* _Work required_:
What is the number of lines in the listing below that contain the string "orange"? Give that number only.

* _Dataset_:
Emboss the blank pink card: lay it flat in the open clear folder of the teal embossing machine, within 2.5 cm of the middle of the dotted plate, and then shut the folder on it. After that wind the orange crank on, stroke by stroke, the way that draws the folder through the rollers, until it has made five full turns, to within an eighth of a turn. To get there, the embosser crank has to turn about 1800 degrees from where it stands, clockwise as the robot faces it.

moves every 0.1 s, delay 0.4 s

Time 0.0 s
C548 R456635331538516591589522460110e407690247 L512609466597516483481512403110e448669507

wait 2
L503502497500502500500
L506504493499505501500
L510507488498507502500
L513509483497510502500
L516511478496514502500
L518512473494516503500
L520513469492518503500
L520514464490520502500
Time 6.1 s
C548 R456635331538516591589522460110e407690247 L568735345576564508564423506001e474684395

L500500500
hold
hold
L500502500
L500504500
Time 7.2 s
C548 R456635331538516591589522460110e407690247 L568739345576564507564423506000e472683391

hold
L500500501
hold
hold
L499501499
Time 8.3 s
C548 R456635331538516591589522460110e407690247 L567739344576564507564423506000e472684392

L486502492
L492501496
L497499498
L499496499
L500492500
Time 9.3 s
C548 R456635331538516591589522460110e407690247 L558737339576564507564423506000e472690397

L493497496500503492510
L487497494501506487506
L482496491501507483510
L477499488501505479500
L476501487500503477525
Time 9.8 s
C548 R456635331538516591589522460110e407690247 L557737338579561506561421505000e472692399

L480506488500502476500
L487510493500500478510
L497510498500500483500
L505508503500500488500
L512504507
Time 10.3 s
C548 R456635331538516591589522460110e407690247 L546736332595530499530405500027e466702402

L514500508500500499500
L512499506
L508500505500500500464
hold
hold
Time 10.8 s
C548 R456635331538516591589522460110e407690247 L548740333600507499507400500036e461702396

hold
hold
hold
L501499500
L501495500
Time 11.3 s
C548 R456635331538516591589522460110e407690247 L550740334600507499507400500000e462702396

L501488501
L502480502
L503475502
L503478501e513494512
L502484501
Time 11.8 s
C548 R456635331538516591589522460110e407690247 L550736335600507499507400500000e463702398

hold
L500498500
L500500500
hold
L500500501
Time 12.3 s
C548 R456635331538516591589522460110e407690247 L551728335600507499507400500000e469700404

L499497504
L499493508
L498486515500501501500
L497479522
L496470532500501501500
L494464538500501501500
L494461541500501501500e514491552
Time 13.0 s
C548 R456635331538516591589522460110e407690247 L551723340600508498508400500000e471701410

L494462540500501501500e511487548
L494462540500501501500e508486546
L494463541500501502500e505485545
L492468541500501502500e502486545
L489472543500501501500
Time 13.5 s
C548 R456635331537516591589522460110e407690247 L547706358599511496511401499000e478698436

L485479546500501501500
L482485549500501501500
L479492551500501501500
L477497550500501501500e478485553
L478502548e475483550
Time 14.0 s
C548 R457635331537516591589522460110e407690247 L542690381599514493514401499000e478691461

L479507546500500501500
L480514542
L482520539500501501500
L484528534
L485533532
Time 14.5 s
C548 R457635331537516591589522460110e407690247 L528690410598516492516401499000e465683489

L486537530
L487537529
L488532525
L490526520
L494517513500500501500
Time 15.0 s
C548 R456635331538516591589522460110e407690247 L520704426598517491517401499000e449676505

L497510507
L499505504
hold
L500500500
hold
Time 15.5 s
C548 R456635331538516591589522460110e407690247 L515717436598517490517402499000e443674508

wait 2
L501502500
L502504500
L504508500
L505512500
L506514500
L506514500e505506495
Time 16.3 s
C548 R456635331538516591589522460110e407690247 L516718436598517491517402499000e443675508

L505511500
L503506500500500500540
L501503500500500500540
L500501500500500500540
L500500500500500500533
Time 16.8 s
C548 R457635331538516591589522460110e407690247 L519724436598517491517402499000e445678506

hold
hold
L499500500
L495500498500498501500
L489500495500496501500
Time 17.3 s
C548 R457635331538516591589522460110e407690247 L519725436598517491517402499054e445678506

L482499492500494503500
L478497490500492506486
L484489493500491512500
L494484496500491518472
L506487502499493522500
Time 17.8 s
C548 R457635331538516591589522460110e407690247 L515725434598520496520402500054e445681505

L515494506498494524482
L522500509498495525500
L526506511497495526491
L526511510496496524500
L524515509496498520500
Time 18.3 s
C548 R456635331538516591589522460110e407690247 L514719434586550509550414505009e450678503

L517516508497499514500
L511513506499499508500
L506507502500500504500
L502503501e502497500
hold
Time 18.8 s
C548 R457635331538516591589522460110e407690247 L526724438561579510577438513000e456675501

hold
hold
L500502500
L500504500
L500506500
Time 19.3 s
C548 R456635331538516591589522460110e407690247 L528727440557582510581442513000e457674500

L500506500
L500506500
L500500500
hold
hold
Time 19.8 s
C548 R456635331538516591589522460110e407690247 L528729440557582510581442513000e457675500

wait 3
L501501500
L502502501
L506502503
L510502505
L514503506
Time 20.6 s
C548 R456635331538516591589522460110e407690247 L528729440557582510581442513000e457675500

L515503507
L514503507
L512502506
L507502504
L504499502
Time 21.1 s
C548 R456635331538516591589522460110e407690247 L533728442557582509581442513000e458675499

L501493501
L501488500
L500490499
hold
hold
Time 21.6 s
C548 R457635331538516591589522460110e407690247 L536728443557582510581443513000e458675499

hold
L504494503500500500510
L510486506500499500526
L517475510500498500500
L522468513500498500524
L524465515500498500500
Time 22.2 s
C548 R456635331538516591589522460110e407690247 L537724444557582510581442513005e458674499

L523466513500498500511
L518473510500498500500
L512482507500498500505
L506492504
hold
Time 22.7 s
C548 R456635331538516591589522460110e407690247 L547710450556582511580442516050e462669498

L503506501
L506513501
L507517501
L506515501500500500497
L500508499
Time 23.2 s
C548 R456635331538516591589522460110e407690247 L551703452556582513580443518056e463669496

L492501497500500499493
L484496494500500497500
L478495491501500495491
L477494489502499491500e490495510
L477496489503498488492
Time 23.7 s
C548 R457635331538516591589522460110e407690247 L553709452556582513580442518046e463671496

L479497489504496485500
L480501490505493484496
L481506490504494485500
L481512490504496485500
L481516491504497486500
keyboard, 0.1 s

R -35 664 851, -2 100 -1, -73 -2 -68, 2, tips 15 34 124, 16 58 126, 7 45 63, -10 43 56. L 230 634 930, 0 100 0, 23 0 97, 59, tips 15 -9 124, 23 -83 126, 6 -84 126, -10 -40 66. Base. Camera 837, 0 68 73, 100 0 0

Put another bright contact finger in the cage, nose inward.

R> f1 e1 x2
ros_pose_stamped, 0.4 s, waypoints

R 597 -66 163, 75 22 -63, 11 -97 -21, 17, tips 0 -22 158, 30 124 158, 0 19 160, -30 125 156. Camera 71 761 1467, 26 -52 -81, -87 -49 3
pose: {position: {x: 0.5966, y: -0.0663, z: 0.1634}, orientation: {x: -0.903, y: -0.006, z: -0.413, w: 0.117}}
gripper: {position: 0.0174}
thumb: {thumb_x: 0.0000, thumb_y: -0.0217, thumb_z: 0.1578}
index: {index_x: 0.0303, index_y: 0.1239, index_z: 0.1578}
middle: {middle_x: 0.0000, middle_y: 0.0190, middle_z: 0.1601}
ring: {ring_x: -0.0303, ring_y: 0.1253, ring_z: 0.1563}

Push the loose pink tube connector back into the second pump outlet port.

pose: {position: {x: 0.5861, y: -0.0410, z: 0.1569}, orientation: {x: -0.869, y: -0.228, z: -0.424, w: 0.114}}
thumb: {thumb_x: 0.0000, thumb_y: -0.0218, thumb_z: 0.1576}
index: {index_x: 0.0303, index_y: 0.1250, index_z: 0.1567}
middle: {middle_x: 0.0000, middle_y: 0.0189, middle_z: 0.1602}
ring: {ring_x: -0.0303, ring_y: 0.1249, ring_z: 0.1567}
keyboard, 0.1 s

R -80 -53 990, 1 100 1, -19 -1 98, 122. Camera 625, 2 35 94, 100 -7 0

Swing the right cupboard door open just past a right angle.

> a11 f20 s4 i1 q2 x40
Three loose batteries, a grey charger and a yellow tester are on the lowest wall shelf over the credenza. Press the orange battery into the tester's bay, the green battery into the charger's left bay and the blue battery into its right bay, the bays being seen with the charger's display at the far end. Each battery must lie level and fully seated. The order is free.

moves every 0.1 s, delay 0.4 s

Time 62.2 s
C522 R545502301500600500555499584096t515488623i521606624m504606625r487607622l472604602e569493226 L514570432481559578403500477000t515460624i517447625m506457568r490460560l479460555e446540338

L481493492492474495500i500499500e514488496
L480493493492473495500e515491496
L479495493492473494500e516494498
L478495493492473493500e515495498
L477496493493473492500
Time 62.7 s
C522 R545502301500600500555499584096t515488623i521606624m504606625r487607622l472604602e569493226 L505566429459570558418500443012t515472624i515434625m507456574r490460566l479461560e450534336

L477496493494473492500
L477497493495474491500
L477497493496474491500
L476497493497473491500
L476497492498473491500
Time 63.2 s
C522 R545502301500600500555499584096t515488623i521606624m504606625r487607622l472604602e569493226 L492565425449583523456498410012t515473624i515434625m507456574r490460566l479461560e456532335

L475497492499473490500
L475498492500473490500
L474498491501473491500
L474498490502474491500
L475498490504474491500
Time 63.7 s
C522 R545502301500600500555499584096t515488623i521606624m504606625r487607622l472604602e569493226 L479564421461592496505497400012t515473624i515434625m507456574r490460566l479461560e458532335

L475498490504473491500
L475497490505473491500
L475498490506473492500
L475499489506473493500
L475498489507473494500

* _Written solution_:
2